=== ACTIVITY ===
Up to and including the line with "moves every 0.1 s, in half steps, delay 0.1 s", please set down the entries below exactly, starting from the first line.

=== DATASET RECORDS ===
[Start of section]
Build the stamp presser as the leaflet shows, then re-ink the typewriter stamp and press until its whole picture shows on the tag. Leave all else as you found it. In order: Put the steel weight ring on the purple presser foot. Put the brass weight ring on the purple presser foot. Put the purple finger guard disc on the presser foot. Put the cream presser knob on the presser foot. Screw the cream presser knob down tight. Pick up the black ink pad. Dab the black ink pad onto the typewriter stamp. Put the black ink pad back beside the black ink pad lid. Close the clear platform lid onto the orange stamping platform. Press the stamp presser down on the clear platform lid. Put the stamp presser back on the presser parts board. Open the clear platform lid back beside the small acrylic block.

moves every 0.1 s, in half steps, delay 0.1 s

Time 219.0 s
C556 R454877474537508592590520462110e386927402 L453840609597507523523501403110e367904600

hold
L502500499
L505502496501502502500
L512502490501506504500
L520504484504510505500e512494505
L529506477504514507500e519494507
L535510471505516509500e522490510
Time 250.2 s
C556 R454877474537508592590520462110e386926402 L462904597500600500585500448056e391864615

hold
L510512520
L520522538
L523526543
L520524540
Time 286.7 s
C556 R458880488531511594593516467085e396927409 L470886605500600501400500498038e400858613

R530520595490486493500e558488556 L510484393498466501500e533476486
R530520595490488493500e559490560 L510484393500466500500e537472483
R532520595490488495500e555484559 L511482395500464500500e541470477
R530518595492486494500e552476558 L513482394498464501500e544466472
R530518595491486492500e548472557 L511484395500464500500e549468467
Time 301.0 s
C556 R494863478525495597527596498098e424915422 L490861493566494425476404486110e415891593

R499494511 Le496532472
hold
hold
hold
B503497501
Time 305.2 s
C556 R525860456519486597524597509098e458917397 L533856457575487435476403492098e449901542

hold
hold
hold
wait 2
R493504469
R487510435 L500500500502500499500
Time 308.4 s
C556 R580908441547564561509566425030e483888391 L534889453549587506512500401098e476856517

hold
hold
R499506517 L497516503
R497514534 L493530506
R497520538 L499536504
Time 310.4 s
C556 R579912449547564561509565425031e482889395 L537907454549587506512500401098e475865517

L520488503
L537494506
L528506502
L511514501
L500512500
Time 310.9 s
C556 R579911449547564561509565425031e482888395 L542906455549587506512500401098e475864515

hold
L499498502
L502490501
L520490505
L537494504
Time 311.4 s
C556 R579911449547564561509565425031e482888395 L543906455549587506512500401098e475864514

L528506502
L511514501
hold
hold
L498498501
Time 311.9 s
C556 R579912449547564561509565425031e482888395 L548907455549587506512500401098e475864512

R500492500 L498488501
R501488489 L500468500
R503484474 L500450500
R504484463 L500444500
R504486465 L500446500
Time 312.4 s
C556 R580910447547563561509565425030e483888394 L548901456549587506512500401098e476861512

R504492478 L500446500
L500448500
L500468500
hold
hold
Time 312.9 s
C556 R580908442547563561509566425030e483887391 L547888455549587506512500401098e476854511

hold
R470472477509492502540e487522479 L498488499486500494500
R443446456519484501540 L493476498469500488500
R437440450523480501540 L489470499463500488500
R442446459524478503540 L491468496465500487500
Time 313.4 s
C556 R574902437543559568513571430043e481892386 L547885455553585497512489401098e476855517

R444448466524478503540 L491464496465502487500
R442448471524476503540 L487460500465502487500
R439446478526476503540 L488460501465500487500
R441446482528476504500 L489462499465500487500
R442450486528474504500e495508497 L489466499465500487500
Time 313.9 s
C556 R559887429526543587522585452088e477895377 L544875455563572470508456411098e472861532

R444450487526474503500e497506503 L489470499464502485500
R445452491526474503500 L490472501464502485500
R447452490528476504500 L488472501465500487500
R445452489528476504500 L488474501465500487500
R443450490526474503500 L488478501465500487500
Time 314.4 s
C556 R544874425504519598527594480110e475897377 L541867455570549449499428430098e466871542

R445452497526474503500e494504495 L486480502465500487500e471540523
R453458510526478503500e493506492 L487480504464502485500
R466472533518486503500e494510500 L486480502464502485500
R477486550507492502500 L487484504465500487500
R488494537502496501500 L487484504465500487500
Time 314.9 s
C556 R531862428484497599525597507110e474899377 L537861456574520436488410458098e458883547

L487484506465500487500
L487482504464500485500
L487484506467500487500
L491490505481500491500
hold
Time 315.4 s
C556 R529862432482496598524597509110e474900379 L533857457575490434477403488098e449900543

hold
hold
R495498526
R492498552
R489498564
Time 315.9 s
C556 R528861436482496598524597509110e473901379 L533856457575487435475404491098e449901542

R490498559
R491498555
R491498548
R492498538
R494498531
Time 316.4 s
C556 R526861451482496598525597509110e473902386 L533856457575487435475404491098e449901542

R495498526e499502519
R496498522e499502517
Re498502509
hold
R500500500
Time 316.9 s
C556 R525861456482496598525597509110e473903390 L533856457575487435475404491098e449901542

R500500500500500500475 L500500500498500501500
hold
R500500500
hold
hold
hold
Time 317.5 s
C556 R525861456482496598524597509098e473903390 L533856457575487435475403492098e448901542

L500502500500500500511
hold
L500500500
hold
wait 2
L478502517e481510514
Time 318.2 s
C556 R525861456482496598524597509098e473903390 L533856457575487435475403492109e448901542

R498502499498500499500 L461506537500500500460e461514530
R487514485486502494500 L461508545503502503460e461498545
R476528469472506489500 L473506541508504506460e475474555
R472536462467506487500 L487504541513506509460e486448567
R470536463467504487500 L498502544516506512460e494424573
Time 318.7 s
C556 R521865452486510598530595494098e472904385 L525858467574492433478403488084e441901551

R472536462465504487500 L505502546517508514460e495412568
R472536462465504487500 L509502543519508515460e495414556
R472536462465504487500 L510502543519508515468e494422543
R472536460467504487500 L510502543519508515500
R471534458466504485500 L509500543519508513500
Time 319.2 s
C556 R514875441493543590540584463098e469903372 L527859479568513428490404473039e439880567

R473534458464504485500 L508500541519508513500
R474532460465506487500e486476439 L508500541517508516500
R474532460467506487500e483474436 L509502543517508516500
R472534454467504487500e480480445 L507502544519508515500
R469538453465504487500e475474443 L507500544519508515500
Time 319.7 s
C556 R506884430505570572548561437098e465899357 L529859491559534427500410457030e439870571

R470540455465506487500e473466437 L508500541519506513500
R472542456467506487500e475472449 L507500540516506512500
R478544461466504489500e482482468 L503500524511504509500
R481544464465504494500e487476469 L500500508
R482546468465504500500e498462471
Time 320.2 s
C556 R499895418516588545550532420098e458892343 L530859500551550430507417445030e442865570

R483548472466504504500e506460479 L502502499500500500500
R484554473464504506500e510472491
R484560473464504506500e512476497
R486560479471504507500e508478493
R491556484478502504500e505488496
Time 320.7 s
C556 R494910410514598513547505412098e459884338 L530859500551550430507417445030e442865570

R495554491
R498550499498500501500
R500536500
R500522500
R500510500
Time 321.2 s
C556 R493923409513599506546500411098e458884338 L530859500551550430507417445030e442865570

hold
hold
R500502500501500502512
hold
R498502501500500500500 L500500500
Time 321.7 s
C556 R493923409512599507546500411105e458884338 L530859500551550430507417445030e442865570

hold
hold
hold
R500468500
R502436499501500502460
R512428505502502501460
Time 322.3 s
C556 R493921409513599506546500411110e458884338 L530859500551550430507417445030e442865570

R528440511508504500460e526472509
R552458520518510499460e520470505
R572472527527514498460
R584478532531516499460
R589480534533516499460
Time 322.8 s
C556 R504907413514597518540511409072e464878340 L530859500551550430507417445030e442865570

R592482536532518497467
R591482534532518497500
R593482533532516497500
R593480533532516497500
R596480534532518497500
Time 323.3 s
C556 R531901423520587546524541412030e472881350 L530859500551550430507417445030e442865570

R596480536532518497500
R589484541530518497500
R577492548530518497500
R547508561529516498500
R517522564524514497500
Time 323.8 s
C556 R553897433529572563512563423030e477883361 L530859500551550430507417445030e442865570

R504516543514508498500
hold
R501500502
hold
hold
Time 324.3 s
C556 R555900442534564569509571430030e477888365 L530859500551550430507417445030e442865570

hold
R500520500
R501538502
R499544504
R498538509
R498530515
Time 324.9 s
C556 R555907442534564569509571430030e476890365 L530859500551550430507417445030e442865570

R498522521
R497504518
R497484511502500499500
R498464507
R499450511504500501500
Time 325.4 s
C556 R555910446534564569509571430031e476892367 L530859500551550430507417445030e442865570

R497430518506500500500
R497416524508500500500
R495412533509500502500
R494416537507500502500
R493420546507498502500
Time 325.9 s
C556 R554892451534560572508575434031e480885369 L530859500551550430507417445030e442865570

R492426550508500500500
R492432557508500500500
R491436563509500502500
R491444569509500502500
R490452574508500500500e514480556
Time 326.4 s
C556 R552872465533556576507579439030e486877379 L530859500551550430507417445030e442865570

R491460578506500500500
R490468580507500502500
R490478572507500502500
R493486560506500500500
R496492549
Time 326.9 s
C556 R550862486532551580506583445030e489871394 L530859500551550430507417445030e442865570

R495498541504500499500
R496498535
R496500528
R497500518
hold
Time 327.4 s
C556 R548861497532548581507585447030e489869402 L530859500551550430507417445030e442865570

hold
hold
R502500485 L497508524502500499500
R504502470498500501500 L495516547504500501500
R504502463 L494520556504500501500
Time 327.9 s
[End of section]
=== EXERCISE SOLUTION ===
Build the stamp presser as the leaflet shows, then re-ink the typewriter stamp and press until its whole picture shows on the tag. Leave all else as you found it. In order: Put the steel weight ring on the purple presser foot. Put the brass weight ring on the purple presser foot. Put the purple finger guard disc on the presser foot. Put the cream presser knob on the presser foot. Screw the cream presser knob down tight. Pick up the black ink pad. Dab the black ink pad onto the typewriter stamp. Put the black ink pad back beside the black ink pad lid. Close the clear platform lid onto the orange stamping platform. Press the stamp presser down on the clear platform lid. Put the stamp presser back on the presser parts board. Open the clear platform lid back beside the small acrylic block.

moves every 0.1 s, in half steps, delay 0.1 s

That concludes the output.